[408]

Hi everyone.

I have had no luck finding a selective reducing agent in the literature.  I have an aromatic azido group, and an amine N-oxide in the same molecule.  I wish to reduce the azido group to an amine.  Does anyone know a reducing agent that will leave the N-oxide intact?

Thanks,
408

[408]

As much as I hate doing this etiquette wise, *Ignore me, I am impatient*!  Anyone?
Please note the title was meant to say azide reduction, not nitro reduction.  I really doubt there is a method of reducing a nitro group in the presence of an N-oxide. 

[sjb]

http://www.jstage.jst.go.jp/article/cl/29/7/29_816/_article may be of some interest - can't see the paper myself, but google abstract seems to include a tantalising "At the same time, azides are selectively reduced in the presence ... tively obtained without any further reduction of nitro group. (entry 4). ..." ?

[408]

Looks pretty good!  I assume the similarity of a nitro group and a N-oxide means the latter will be left intact...I hope.  I shall try this soon. Thank you.

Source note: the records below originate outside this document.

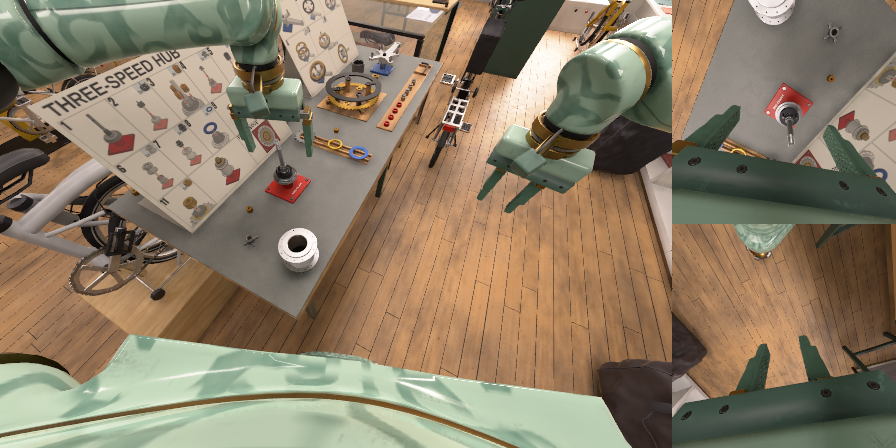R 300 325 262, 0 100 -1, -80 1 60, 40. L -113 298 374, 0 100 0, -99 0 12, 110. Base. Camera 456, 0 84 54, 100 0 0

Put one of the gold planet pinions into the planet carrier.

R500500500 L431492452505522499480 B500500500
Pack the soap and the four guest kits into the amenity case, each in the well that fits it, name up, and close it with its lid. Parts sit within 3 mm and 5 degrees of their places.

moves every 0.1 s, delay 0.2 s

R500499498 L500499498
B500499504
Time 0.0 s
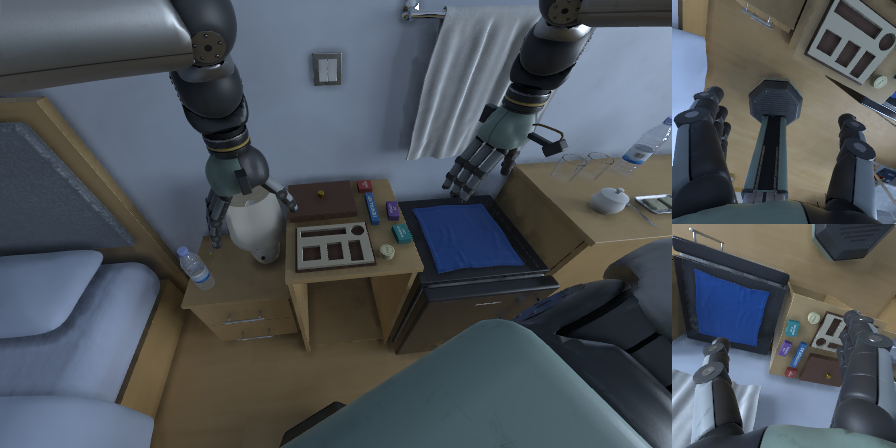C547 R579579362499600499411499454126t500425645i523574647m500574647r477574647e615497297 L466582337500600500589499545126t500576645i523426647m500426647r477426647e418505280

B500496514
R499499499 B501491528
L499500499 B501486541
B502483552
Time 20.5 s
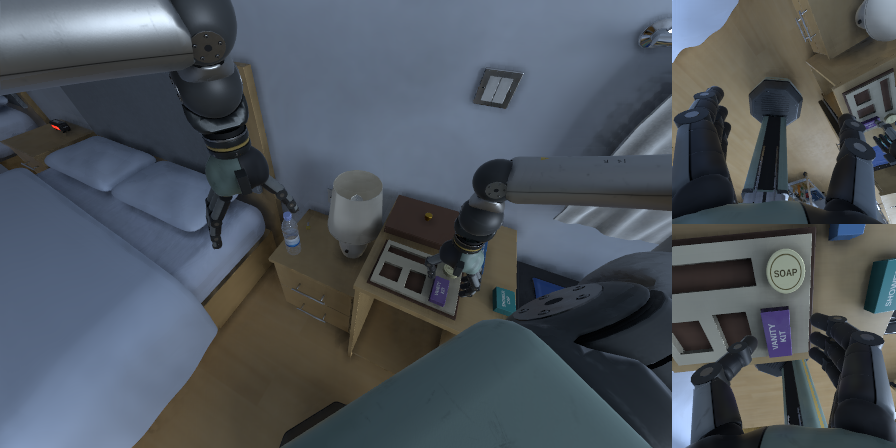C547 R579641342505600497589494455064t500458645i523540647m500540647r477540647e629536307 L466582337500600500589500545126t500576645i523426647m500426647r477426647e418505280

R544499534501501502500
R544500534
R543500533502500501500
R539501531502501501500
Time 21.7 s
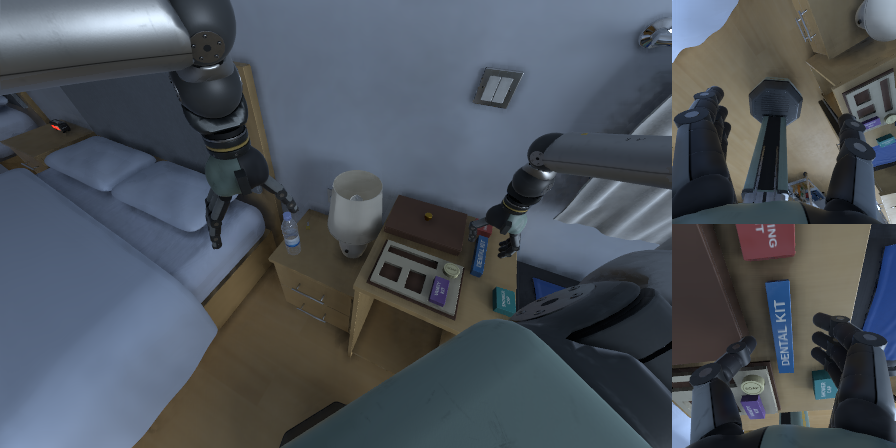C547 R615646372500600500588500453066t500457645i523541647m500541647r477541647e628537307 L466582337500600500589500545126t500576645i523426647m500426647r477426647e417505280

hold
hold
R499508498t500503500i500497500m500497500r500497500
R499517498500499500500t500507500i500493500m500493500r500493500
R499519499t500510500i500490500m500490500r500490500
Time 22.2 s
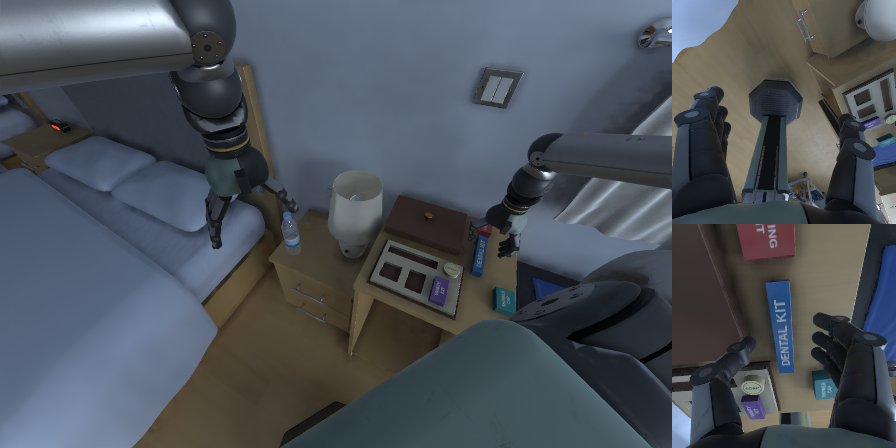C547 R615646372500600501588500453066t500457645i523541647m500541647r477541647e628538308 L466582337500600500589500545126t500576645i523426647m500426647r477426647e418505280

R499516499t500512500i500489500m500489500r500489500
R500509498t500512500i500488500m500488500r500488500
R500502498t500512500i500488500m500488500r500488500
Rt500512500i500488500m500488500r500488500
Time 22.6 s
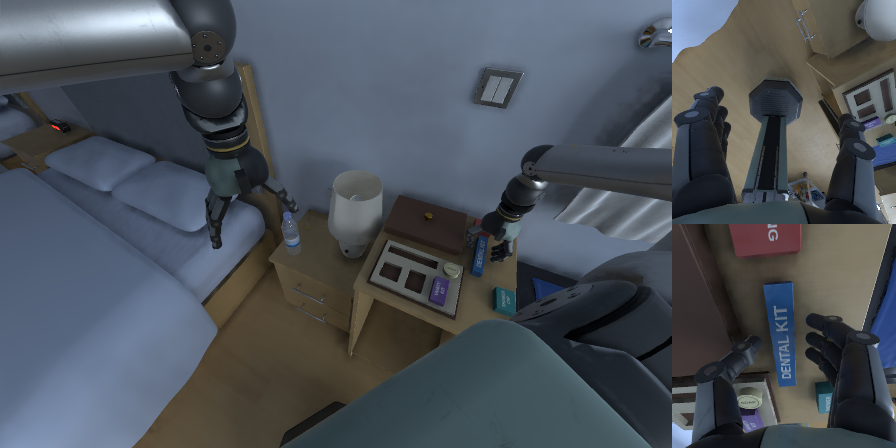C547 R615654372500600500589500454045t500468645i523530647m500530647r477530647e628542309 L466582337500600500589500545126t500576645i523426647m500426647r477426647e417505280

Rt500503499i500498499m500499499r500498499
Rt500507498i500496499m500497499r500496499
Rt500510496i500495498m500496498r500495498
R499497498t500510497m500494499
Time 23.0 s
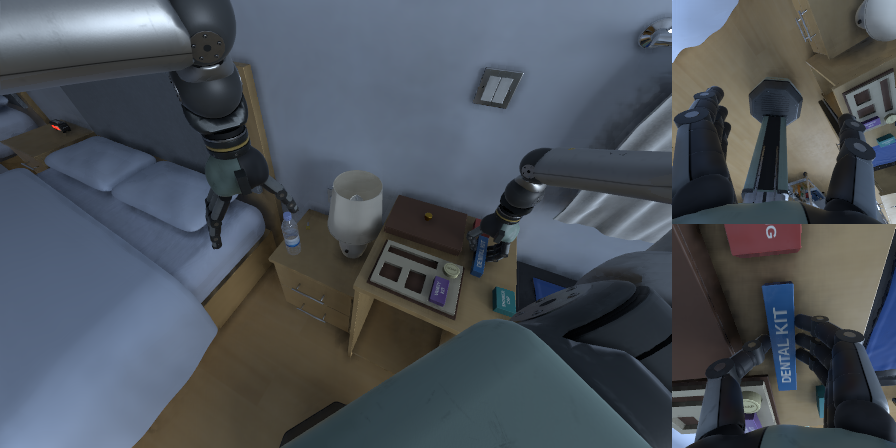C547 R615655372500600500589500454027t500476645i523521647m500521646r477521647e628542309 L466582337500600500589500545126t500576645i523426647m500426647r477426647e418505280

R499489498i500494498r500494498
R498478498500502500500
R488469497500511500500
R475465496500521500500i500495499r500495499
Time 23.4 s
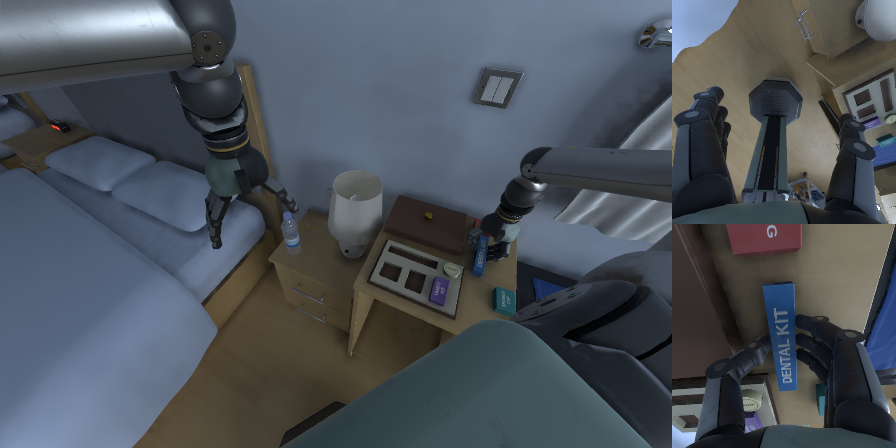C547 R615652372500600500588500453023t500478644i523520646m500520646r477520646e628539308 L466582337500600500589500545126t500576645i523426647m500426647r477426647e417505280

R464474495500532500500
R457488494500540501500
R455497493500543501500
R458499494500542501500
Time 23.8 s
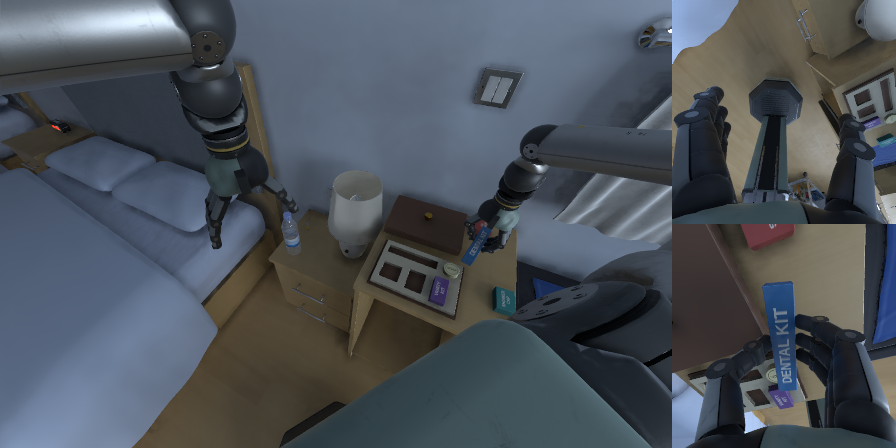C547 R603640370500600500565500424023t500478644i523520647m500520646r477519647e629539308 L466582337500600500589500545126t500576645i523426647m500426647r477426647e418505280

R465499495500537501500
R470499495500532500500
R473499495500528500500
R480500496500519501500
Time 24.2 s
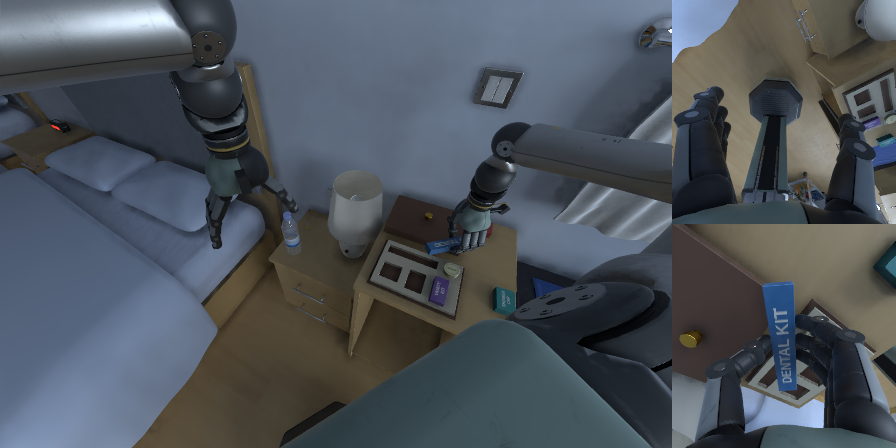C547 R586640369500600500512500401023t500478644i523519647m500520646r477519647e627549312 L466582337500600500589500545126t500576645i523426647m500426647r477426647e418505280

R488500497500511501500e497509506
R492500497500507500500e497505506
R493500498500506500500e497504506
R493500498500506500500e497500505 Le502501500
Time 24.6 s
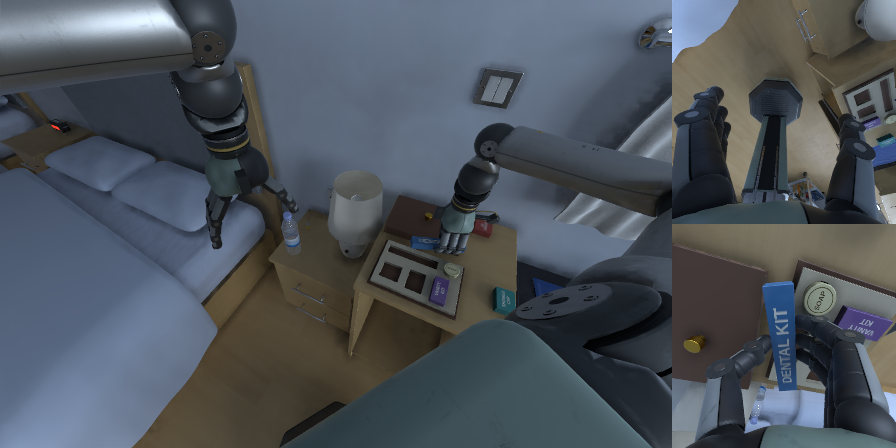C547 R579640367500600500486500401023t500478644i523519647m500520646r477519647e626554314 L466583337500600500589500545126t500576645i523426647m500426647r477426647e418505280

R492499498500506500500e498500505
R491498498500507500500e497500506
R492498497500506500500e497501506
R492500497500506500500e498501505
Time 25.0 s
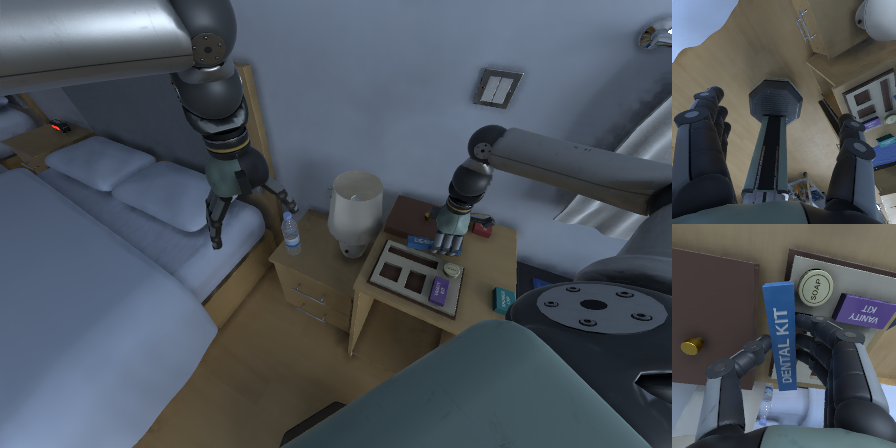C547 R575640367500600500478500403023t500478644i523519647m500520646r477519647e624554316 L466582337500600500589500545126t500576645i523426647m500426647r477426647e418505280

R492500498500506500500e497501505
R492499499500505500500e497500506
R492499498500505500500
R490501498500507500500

I think I will just have to try things, due to the semi-rarity of N-oxides I do not think I will find a paper saying "the chemoselective reduction of azides in the presence of N-oxides "

[OC pro]

Generally I don´t trust these Indian Papers. I have seen a lot of scientific fraud. I give that

Much better is it to use 1,3-propanedithiol.  Tet. Lett. 1978, Volume 19, Issue 39, Pages 3633-3634.
It stinks but the reaction proceeds smoothly.

[sjb]

Caveat emptor, of course.

What else is in your molecule, could you afford to reduce it all, then reform the N-oxide?

S

[408]

Thanks OC, the sulfur route seems highly promising, and the solubility will likely work better for my compound.

sjb: As much as I would like to say my exact molecule, making assistance easier, unpublished work and all that...  Suffice to say the N-oxide is not possible to form when the amine is present using the reaction conditions I have been.

[Sam (NG)]

Should the Staudinger reaction not work for this (Reduction with triphenylphosphine, room temperature)? I had a quick search for reactions between triphenylphosphine and amine oxides, and found this: http://pubs.acs.org/doi/abs/10.1021/ja01515a050 which says that you need a high temperature to get reaction, so I would guess that your amine oxide should be alright at room temperature?

[408]

The literature method for removal of an N-oxide (ex furoxans to furazans) often involves a PR3 or PX3 species, allowing easy oxide loss by forming the strong P-O bond.  So I had immediately discounted the use of phosphorus agents...  But if temperature control would work, that would be great!  Due to the more difficult work up procedure, I may try this if the stinky method fails.  The produced dithiolane should be easy to separate.

[Sam (NG)]

You definitely know more than me RE: N-oxides so go how you feel.  I just found that paper with a quick search for triphenylphosphine and amine oxide.  I do some work with azides, and I was just offering what I knew from that perspective.

[orgopete]

This isn't based upon anything I know, but I am guessing that it would be easier to break an N-X>N-O>N-N>N-C bond. Hence, I am guessing this is going to be uphill. I would think you could do the reverse selectively, reduce the N-oxide in the presence of an azide.

[tritiger]

impossible, I think.

N-oxide must be reduced firstly.

you can use different Protecting Groups, then detach them one by one.

[408]

Orgopete:  But the mass spec of cpds containing both azide and N-oxide show an M-28 peak, and not an M-16 peak   So perhaps the N-N bonding is not as strong as you feel .

I finally got reagents in for the thiol reduction.  So I will know within a week if this works. 

tritiger: based on what?  and what protecting groups would you suggest?

[408]

Ok, I am running this reaction.  I presume N2 should be eliminated if there is azide reduction occurring.  I have seen nothing yet. 

Perhaps I make more azide oxide, and then also run the staudiger reaction cold if this fails....

[408]

Amine oxide exists in the mass spec.  The azide oxide is gone. There may have been a small amount of oxide reduction, but that peak is not intense.

This really, really, stinks.  I am attempting to work up the reaction, and all my extracts stink!